华为云AI开发平台ModelArts导入Manifest文件的规范说明_云淘科技

AI开发平台ModelArts

10 月 30, 2023

115 0

Manifest文件中定义了标注对象和标注内容的对应关系。此导入方式是指导入数据集时，使用Manifest文件。选择导入Manifest文件时，可以从OBS导入。当从OBS导入Manifest文件时，需确保当前用户具备Manifest文件所在OBS路径的权限。

Manifest文件编写规范要求较多，推荐使用OBS目录导入方式导入新数据。一般此功能常用于不同区域或不同帐号下ModelArts的数据迁移，即当您已在某一区域使用ModelArts完成数据标注，发布后的数据集可从输出路径下获得其对应的Manifest文件。在获取此Manifest文件后，可将此数据集导入其他区域或者其他帐号的ModelArts中，导入后的数据已携带标注信息，无需重复标注，提升开发效率。

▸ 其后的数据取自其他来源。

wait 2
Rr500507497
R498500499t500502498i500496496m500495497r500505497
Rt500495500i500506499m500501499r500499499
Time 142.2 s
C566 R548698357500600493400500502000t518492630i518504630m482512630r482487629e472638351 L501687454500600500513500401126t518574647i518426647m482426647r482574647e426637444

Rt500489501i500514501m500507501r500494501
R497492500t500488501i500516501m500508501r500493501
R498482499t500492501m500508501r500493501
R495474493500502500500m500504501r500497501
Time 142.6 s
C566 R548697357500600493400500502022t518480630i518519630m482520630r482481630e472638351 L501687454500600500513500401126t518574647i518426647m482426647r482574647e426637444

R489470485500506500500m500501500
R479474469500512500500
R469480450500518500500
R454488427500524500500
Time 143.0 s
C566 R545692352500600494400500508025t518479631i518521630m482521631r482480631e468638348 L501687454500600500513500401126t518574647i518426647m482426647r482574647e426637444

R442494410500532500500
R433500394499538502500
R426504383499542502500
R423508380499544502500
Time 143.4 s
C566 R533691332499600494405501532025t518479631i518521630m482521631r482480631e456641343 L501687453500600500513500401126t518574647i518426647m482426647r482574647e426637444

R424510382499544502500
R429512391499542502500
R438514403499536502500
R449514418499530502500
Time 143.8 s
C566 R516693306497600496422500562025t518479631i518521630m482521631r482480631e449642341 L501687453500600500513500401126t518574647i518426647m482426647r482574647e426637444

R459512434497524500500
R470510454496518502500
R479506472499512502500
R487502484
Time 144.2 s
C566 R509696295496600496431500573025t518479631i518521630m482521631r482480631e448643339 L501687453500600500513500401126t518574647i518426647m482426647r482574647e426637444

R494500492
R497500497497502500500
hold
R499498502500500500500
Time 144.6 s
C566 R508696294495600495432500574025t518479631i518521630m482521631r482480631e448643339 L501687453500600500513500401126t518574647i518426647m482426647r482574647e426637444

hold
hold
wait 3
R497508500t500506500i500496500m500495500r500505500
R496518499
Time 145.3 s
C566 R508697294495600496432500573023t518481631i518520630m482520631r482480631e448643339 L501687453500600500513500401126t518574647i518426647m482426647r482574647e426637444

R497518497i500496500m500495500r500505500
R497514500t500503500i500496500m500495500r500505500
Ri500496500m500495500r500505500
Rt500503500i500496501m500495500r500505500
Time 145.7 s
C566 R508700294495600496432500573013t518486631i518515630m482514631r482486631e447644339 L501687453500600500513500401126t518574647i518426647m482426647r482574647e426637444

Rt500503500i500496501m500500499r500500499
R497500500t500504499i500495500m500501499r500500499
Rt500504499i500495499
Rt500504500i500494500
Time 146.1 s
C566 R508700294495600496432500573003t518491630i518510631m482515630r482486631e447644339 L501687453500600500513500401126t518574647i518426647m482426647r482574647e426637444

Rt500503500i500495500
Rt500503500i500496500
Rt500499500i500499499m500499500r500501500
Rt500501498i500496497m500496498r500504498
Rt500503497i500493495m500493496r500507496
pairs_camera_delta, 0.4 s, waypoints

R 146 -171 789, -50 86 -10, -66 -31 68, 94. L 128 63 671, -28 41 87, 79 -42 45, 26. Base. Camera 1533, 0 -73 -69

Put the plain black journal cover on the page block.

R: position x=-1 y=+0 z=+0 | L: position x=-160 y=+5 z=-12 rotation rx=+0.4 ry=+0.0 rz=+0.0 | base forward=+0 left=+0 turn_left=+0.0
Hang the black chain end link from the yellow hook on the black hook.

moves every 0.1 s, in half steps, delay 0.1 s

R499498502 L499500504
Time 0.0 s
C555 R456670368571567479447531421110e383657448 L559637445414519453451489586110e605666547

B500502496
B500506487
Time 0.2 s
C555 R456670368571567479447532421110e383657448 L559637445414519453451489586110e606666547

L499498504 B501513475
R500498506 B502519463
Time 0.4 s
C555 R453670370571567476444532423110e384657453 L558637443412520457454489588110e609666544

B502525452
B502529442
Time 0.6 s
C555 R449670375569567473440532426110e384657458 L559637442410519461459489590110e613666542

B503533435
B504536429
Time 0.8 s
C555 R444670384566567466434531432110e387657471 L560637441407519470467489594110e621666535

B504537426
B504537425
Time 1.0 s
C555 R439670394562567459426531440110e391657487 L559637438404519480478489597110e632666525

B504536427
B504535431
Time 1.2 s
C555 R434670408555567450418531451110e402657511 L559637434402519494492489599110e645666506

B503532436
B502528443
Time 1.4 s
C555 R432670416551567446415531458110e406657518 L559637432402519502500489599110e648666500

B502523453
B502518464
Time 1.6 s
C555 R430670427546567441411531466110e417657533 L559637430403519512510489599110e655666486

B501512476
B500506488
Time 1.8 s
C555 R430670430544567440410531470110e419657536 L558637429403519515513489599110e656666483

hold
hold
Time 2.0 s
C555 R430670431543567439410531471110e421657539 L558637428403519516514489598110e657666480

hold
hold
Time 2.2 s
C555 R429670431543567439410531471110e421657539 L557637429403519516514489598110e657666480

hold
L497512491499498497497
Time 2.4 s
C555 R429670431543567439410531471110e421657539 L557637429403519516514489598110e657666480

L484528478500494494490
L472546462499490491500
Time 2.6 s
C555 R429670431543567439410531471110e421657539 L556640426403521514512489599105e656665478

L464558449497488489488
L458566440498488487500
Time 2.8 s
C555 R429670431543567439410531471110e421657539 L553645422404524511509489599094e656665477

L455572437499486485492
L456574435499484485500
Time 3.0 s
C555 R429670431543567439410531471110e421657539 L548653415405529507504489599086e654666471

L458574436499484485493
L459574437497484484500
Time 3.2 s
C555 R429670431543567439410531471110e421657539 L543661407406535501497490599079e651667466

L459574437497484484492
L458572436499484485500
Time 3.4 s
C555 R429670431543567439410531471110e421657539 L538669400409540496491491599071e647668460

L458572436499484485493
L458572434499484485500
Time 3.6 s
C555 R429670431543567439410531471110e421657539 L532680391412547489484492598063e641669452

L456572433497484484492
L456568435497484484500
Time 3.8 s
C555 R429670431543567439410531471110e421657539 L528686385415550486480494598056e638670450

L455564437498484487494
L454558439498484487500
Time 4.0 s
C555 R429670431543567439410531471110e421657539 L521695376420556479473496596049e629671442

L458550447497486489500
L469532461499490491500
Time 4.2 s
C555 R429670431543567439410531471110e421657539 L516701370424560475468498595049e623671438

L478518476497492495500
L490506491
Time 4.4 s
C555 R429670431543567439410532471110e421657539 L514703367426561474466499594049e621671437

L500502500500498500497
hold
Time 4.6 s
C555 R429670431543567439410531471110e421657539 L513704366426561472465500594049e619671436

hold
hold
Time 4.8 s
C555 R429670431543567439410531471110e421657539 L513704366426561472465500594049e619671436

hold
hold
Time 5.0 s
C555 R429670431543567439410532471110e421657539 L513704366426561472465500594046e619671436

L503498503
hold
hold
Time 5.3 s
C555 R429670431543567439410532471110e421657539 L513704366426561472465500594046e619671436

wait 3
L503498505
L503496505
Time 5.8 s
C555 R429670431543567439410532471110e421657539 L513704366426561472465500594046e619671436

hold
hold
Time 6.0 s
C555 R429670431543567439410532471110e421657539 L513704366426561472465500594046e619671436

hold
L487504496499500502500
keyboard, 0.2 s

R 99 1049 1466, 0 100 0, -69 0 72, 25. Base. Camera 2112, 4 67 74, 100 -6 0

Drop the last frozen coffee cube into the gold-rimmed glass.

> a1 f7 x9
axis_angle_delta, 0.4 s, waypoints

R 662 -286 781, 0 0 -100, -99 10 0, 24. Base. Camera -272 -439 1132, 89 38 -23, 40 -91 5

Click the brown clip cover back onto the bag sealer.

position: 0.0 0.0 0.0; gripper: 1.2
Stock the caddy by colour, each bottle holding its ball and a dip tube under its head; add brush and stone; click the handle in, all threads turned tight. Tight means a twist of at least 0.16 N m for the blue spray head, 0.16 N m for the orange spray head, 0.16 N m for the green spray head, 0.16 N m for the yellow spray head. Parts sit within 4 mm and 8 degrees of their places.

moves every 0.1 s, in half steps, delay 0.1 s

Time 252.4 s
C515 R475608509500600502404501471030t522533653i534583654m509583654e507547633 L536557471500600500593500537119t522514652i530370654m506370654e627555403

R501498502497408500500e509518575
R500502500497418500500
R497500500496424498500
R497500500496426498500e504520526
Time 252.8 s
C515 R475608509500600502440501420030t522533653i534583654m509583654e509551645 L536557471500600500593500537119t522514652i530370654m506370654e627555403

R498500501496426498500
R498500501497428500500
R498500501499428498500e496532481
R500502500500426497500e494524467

Manifest文件描述的是原始文件和标注信息，可用于标注、训练、推理场景。Manifest文件中也可以只有原始文件信息，没有标注信息，如用于推理场景，或用于生成未标注的数据集。Manifest文件需满足如下要求：

Manifest文件使用UTF-8编码。文本分类的source数值可以包含中文，其他字段不建议使用中文。
Manifest文件使用json lines格式（jsonlines.org），一行一个json对象。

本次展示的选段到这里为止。